Another logistics-related barrier in the emergence of the proposed circular economy pathways relates to the geographical spread of the waste material availability. Glass and carbon fibers are included in products that are used widespread, and in most cases a recycling system would need to recover the EoL material from too many remote locations. This leads to logistical inefficiencies, as (a) the materials involved have low density and do not make efficient use of transportation vehicle capacities and (b) they require complex routing decisions and long transportation distances, as the material is not currently aggregated at more centralized locations. Recycling systems generally benefit from economies of scale at the processing facility level, while the geographical spread of material availability favors more decentralized systems to reduce logistical costs. This is a trade-off between designing centralized and decentralized systems that is difficult to resolve. Ultimately, some of the EoL material that is available in very remote locations leads to much higher costs overall for the system; hence, if systems were not forced to collect the material from everywhere, or if the remote material logistical operations were subsidized in some way, the overall circular economy pathways economics would be much more favorable.

It was also identified that increasing the transported material density significantly reduces the overall system cost. In more detail, the scenarios for the wind blades reverse supply network show that the transportation cost in scenario 1 is much more expensive, especially the inbound due to the inefficient transport of the blade pieces as well as the transportation density difference of the cut and pre-shredded blades. This leads to low utilization of the transportation capacity when transporting large blade pieces. Therefore, this issue would require further research and significant attention, in order to reduce the costs.

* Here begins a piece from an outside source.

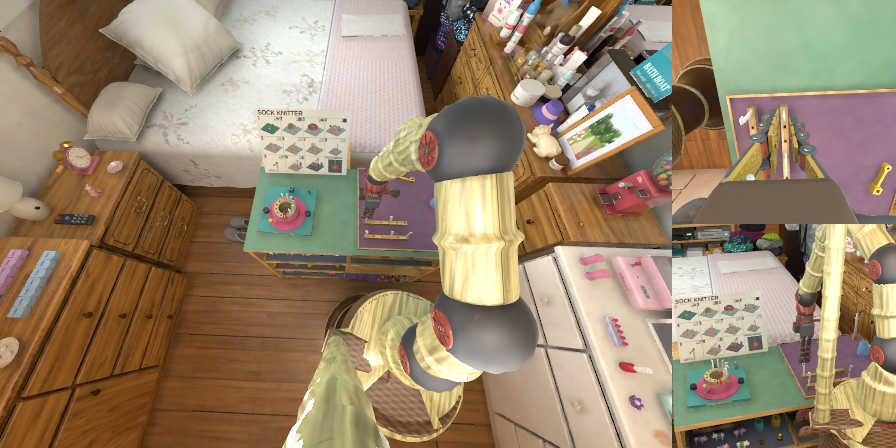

Ultimately, a current major barrier in the emergence of the proposed circular economy pathways for fiber-reinforced composite materials is the low cost of the virgin materials, especially in the case of GF. For any circular economy pathway to be successful in practice, a clear prerequisite is to be able to provide the recycled/reused material at a price equal or lower to the virgin material currently used in the specific end processes.

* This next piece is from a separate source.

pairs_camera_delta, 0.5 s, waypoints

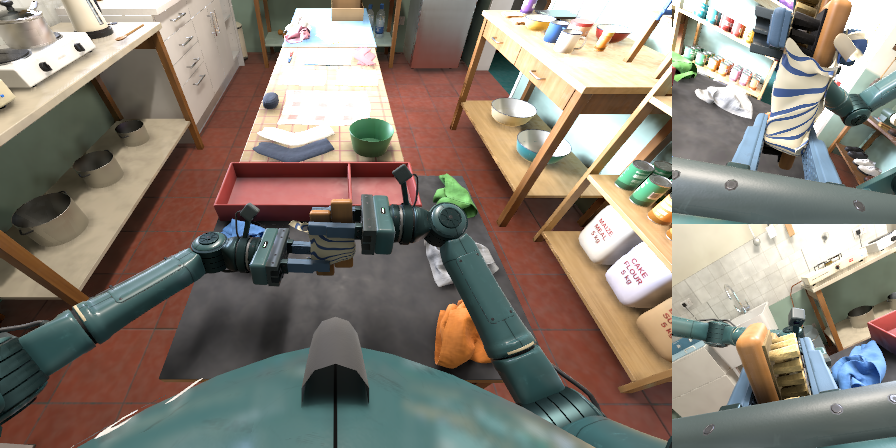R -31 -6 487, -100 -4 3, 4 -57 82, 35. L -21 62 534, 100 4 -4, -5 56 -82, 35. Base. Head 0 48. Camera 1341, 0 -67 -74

4.4 Managerial and Policy Implications of Novel Reverse Logistics Pathways

The three logistical pathways investigated are quite different from each other; therefore, generic conclusions are difficult to draw. A conclusion valid for both pathways 1 and 2 is that the optimal supply network structure that leads to minimum cost contains a handful of processing facilities at the European level. Hence, the material flows are not country-specific and in many cases the proposed facilities source waste from many countries or may serve end users in a different country. This means that if the aim is to minimize the recycled end product cost, movement of waste and recycled material between countries should be allowed and any existing barriers removed, as very few European countries in isolation would have enough supply and demand to be able to support feasible circular economy pathways. For a successful circular economy approach, especially in the GF case investigated where the feasibility is marginal against the virgin material competitors, a change of perspective from ‘waste’ to ‘valuable raw materials’ should be adopted. For the CF case, the economics are more favorable due to the much higher cost of the competitor virgin CF materials; however, even in this case the supply network proposed indicates large facilities around Europe with a waste material ‘catchment area’ spanning many countries each. Ultimately, standardization of legislation on movement of waste material, when these are for recycling and reusing within a circular economy approach, would be of great importance to facilitate the development of economically viable recycling systems.

Another important lever in the hands of policy makers is the disincentives for alternative waste disposal pathways, such as landfilling or energy recovery. Currently, there is a large variation in policies and costs of disposal of GF and CF, with many European countries having very cheap landfilling, whereas others have already banned the landfilling of these materials. Therefore, if policy makers ensure that the alternative options that divert the material from the circular economy become more expensive, or even cease to exist, they would automatically support the development of such recycling networks for reuse of the FRP.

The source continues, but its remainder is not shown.